Types of Mortgages Explained: Fixed, ARM, FHA, VA, and More
Compare all major mortgage types — 30-year fixed, 15-year, ARM, FHA, VA, and jumbo loans — to find the right fit for your situation.
Fixed-Rate Mortgages
30-year fixed: The most popular mortgage in the US. Predictable monthly payment, lower payment than shorter terms. Pays more total interest over time. Best for buyers who plan to stay 7+ years and value payment stability.
15-year fixed: Higher monthly payment but significantly lower interest rate (typically 0.5–0.75% lower than 30-year) and pays off in half the time. Total interest cost is roughly 40–50% less than a 30-year. Best for those who can afford higher payments and want to pay off faster.

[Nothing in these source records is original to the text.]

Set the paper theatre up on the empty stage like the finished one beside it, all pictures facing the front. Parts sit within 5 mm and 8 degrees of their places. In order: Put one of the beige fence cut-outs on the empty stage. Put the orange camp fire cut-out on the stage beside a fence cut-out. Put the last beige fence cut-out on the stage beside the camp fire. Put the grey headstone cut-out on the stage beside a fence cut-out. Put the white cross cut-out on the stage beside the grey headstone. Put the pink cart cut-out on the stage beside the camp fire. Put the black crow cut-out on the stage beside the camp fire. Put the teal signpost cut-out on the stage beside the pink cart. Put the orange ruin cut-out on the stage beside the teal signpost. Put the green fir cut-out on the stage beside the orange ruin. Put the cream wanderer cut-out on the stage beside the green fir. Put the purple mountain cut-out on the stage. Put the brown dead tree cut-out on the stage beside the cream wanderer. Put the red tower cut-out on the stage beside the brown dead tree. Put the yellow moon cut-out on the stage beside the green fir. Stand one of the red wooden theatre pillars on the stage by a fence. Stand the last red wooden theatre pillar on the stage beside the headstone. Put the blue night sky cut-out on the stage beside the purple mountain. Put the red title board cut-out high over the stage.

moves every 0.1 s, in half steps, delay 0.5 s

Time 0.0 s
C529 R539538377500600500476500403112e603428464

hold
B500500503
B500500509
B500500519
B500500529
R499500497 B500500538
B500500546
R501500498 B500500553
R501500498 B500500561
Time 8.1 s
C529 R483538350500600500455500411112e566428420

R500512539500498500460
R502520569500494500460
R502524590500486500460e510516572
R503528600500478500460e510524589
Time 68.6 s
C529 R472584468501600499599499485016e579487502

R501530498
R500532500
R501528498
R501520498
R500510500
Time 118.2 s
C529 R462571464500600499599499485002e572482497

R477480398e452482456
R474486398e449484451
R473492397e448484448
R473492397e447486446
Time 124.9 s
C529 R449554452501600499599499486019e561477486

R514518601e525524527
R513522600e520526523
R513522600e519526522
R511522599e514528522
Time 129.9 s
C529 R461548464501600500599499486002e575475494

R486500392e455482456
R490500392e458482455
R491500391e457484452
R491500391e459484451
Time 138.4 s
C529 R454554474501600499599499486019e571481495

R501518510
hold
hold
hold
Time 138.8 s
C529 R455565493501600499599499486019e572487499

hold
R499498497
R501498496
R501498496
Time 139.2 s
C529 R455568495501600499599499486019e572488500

Adjustable-Rate Mortgages (ARMs)
ARMs offer a lower initial fixed rate for a set period, then adjust annually based on an index (typically SOFR) plus a margin. Common structures: 5/1, 7/1, 10/1 (fixed period/adjustment frequency in years).
Best for: buyers who plan to sell or refinance within the fixed period. Risky for those planning to stay long-term — rate increases can significantly raise payments.
Government-Backed Loans
- FHA loans: 3.5% down payment (with 580+ credit score). Requires mortgage insurance premium (MIP) for the life of the loan if under 10% down. Best for first-time buyers with limited down payment or credit below 620.

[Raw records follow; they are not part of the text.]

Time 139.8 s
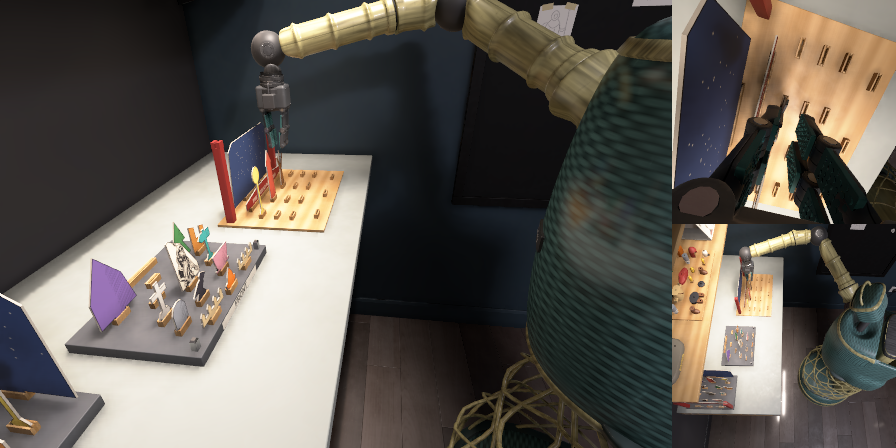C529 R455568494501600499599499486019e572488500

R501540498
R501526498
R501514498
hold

- VA loans: No down payment, no PMI, competitive rates. Exclusive to veterans, active duty, and eligible spouses. One of the best loan products available — use it if eligible.

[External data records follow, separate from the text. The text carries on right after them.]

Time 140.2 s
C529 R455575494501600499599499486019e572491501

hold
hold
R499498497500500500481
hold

- USDA loans: Zero down payment for rural areas. Income limits apply. Underused program with excellent terms.
Jumbo Loans
Loans exceeding conforming limits ($766,550 in most areas for 2024; higher in high-cost areas). Higher credit score requirements (720+), larger down payments (10–20%), and slightly higher rates. Required in expensive metros for most home purchases.